Harapan publik akan layanan kesehatan yang lebih komprehensif kembali menguat setelah Badan Penyelenggara Jaminan Sosial (BPJS) Kesehatan resmi menjalankan skema koordinasi manfaat atau Coordination of Benefit (CoB) dengan asuransi swasta sejak Juli 2025. Melalui skema ini, peserta JKN berpeluang mendapatkan perlindungan yang lebih luas, sementara perusahaan asuransi swasta ikut berbagi beban klaim.

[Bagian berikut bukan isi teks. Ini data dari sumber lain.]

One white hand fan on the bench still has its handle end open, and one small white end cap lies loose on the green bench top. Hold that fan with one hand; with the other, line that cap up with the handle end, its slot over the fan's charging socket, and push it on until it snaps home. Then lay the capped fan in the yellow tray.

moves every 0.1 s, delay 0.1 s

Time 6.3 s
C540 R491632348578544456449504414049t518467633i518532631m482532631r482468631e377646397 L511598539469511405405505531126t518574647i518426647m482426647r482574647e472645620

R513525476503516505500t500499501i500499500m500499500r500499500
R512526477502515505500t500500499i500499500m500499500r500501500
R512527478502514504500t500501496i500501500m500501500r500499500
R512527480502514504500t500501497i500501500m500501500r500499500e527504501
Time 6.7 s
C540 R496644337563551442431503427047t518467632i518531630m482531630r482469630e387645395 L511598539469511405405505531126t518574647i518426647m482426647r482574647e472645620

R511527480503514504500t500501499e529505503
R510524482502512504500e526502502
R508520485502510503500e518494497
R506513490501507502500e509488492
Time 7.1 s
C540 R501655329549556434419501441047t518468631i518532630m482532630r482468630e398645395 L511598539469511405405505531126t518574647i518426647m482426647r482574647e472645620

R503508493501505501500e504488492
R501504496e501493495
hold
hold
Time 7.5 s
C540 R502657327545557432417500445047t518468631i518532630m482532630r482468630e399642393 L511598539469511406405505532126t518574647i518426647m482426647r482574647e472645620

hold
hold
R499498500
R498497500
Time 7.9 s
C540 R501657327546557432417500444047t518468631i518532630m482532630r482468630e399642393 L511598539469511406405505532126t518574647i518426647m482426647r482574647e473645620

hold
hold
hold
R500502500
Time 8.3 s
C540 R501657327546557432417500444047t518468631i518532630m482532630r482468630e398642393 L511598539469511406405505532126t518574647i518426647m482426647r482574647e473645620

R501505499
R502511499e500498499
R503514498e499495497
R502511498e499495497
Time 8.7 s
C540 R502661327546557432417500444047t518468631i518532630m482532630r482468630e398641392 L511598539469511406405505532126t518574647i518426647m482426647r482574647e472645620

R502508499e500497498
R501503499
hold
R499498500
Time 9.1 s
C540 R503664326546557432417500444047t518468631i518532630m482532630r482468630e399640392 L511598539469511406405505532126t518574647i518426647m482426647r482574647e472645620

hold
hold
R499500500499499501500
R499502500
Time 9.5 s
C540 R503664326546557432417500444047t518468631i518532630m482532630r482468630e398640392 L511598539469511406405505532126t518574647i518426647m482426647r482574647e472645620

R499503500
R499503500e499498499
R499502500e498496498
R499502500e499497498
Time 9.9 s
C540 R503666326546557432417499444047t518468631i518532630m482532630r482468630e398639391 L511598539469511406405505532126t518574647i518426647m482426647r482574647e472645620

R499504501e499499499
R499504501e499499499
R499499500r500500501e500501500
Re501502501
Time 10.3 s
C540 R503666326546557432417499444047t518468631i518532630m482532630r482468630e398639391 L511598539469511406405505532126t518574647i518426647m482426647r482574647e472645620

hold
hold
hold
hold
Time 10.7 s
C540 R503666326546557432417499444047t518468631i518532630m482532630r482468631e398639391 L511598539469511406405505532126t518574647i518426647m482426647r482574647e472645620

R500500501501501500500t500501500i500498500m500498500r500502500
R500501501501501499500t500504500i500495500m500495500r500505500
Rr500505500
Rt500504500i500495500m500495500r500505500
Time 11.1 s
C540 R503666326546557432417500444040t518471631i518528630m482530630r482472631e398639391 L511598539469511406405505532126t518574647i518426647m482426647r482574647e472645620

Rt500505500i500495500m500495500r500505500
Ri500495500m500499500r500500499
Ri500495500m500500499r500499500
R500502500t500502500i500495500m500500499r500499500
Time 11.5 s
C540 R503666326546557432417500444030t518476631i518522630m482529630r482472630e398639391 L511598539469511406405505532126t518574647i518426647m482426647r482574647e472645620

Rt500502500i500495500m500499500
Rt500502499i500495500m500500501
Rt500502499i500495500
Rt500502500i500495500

Namun, implementasi di lapangan masih jauh dari ideal. Asosiasi Asuransi Jiwa Indonesia (AAJI) mencatat empat tantangan besar yang harus segera diatasi: koordinasi dengan penyedia layanan kesehatan, perbedaan administrasi klaim, rendahnya literasi masyarakat, serta hambatan infrastruktur digital.
“Koordinasi manfaat sudah berjalan, tapi masih terbatas. Ada sejumlah pembenahan yang harus dilakukan agar bisa meluas,” ujar Direktur Eksekutif AAJI Togar Pasaribu, Senin (22/9/2025).
Menurut Togar, rumah sakit dan pihak ketiga (third party administrator/TPA) masih belum memiliki standar seragam dalam menjalankan CoB. Administrasi penagihan dan klaim pun sering berbenturan karena sistem pembiayaan BPJS berbeda dengan asuransi swasta.
Masalah lain, literasi masyarakat tentang CoB masih rendah. Banyak peserta JKN tidak memahami prosedur maupun manfaat tambahan yang bisa diperoleh. Sementara itu, lemahnya infrastruktur digital membuat integrasi data dan sistem klaim berjalan tersendat. “Infrastruktur digital dan perbedaan sistem antar institusi juga menjadi hambatan teknis dalam implementasi CoB secara menyeluruh,” kata Togar.
Dari sisi kebijakan, rapat Komite Kebijakan Sektor Kesehatan (KKSK) yang difasilitasi OJK menyepakati pembiayaan CoB bisa mencapai 250% dari standar i-DRG. Skemanya, BPJS Kesehatan menanggung 75%, sementara asuransi swasta menutup hingga 175% sisanya. Kepala Eksekutif Pengawasan Perasuransian OJK, Ogi Prastomiyono, menilai formula ini penting untuk menjaga keberlanjutan asuransi sekaligus meringankan peserta.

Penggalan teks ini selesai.